Two meetings, two different parties, one consistent message from Chairman Adams – Seniors are watching, seniors vote, and seniors notice who shows up for them.

Legislative News

H.R. 9187 — Bipartisan Social Security Commission Act of 2026. This one’s worth paying attention to. Reps. Tom Cole (R-OK) and Tom Suozzi (D-NY), an odd-couple pairing that’s exactly the point, have revived the idea behind the 1983 Greenspan Commission: Get a small, serious group of lawmakers and experts in a room, give them a year, and make them find a Social Security fix that at least 9 of 13 members can agree on. If they do, Congress is guaranteed an up-or-down vote. With the trust fund on pace to run dry in 2032 and an automatic 22% benefit cut waiting on the other side, this is one of the few proposals drawing praise from groups that rarely agree on anything, the Bipartisan Policy Center and the Committee for a Responsible Federal Budget among them.

H.R. 9064 — Nest Egg Protection Act. Rep. Malliotakis’s bill is now sitting in the House Ways and Means Committee, where it’ll need to pick up momentum and cosponsors before it goes anywhere.

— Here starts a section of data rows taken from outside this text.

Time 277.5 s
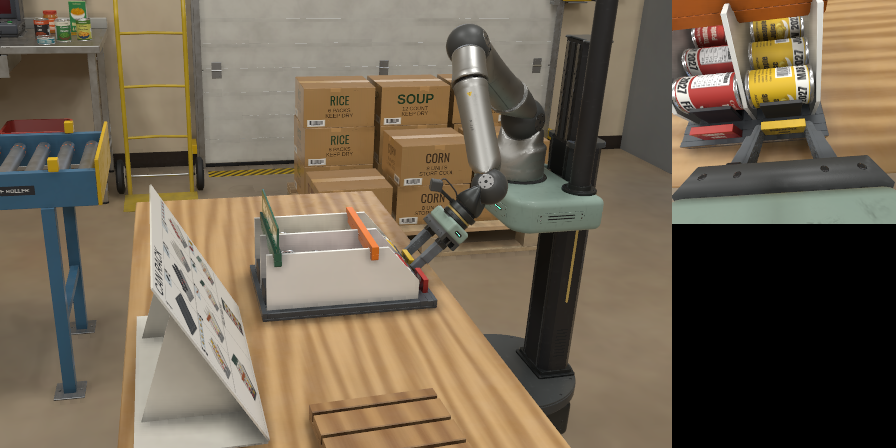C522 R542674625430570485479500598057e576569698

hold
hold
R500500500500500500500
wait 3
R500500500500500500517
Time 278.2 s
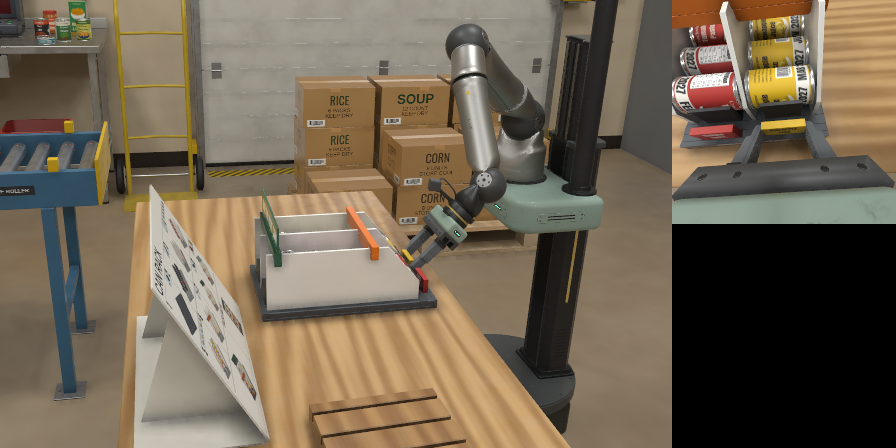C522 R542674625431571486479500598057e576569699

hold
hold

Your Social Security Check Is Going Fully Digital

Here’s a heads-up worth sharing with every member who still waits for the mail carrier on check day: the Social Security Administration confirmed it’s completing the switch to all-electronic payments this year. Paper checks, it turns out, go missing or get stolen 16 times more often than direct deposits, not exactly reassuring math when that check is someone’s entire monthly income.

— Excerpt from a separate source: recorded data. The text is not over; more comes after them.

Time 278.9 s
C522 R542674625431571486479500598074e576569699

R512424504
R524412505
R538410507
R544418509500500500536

We know this isn’t as simple as “just switch online” for everyone, so here’s what actually helps:

  • Set up direct deposit through a my Social Security account, or ask your bank to send your information to SSA directly.
  • No bank account? The Direct Express® prepaid debit card still works electronically — call 1-800-967-6857 or visit GoDirect.gov.
  • Genuinely can’t make the switch — remote location, health limitations, whatever the reason? A waiver through the U.S. Treasury is available. Nobody should be forced into a system that doesn’t fit their life.

We’ll be watching closely to make sure “efficient” doesn’t quietly become “left behind” for the seniors who need the most support navigating this change.

COLA Watch: The Math That Keeps Shifting

Here’s where it gets a little frustrating. TSCL’s latest read on the 2027 COLA puts it at around 3.8%, up from this year’s 2.8%, largely due to high gas and energy prices. Sounds like good news. It rarely feels like it.

One number from our latest Senior Survey stopped us in our tracks: 44% of retirees, or roughly 24.8 million people, now say Social Security is all they have to live on. That’s up from 39% just a year ago. When that many people are relying entirely on one check, getting the formula right isn’t a technicality. It’s the whole ball game. That’s part of why bills like H.R. 9296 (the Strengthening Social Security Act), which would shift COLA calculations to the CPI-E, keep coming back year after year. The current formula simply wasn’t built with retirees’ actual costs in mind.

The official 2027 number arrives from SSA in October. We’ll be ready with the calculator the moment it lands.